Il voto di ieri alla Camera

Il presidente del Consiglio Conte ha incassato ieri la fiducia alla Camera con il sì di 321 deputati. I voti contrari sono stati invece 259, gli astenuti 27. Durante il suo discorso a Montecitorio, il premier ha chiuso la porta a Matteo Renzi e lanciato un appello ai parlamentari “volenterosi” per allargare la maggioranza e allontanare così la crisi di governo (qui il discorso di Conte).

Renzi ancora contro Conte: “Dimostra di essere attaccato alla poltrona”

Il leader di Italia Viva, Matteo Renzi, intervenuto alla trasmissione di Rete 4 Quarta repubblica per parlare della crisi di governo, ha dichiarato che se Conte decide di andare avanti anche senza ottenere la maggioranza assoluta al Senato “dimostra di essere attaccato alla poltrona”.

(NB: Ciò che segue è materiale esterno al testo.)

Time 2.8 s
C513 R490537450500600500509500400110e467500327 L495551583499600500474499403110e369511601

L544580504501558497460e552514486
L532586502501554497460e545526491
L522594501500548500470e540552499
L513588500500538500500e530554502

Per ottenere la maggioranza assoluta al Senato, infatti, il governo dovrebbe incassare almeno 161 voti: un traguardo assai lontano secondo i rumors che vorrebbero l’esecutivo fermo tra i 151 e 157 senatori.

“La politica è fatta di gesti e sfumature – ha dichiarato Renzi – Noi abbiamo scelto di dire no alla fiducia astenendoci, se non hai la fiducia non puoi non andare al Quirinale, se Conte con meno di 161 voti va avanti, dimostra di essere attaccato alla poltrona”.